Mr. Speaker, I rise today to speak on behalf of all New Democrats in remembrance of that terrible day, December 6, 1989, when 14 women were killed by a man who hated them because of their gender.
Even after 30 years, it is still horrific to think of these deaths, how young the women were and how much promise their lives held. What continues to hit me today is how ordinary violence is, and the message that it sends to women. We need to stop putting the responsibility of being safe on women and girls and start putting the responsibility of respecting women on men.
The hatred of women that fuelled the shooter that day 30 years ago has not gone away. It still exists and every two and half days a woman or girl is killed in our country, often by someone she knew.
It is here when women walk home at night with their keys in their hands and a friend on speed-dial to make sure they make it home safe. It was in Toronto last year, when a bitter young man with a violent hatred for women ran down 10 people with a van, and it is here every single day when indigenous women and girls are dehumanized, stolen from their communities and murdered.
Thirty years after Canadians said “never again” in the wake of the École Polytechnique tragedy, we must all acknowledge that we have a long way to go to keep that promise.
Systemic change begins when governments take male violence against women seriously, recognize that it is an epidemic, and bring in a national action plan to end gender-based violence.
It means calling out damaging language that blames women, dehumanizes survivors and excuses men's brutality wherever it appears in our media or our justice system.

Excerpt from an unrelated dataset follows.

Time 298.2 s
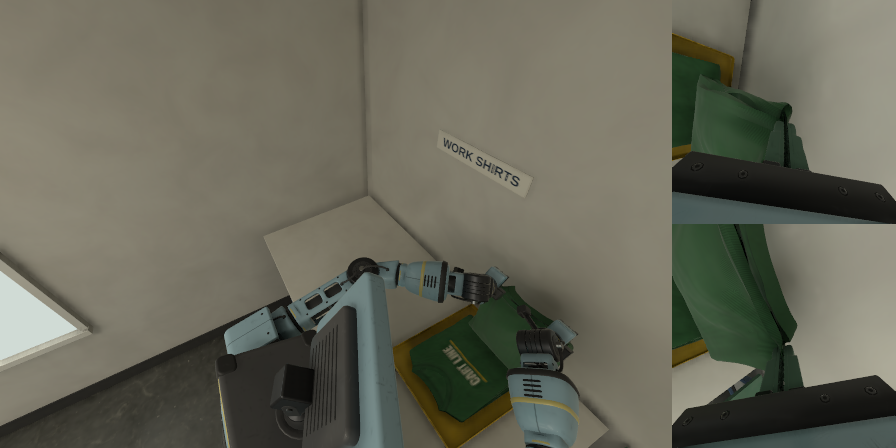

It means listening to women and believing them when they share their experiences. It means men working every day to become better feminist allies and holding other men to account for sexism and misogyny. It means making sure that when a woman, girl or trans person needs access to counselling or a shelter it is there for them with no wait, no matter where they live.
It means that groups providing these services on the ground have stable funding so that they can focus on helping women to escape violence and rebuild their lives, instead of on scraping by until the end of each funding cycle. It also means all of us in the House naming this epidemic for what it is: men's violence against women.
Today, 30 years after that terrible December 6, we remember the 14 women who were killed because a man hated feminists and we mourn them. I hope that 30 years from now, we look back on this time as one when we as a country said “enough is enough”.
There is no such thing as an isolated incident of violence against women. There are only choices that we make as Canadians. Today we say that one death is one too many, and that toxic masculinity hurts us all.
Every woman and girl has the right to humane treatment, safety, happiness and freedom and they have the right to have ambition. We support that choice through the actions taken in memory of the thousands of women and girls killed by violent men. On this day, we owe them nothing less.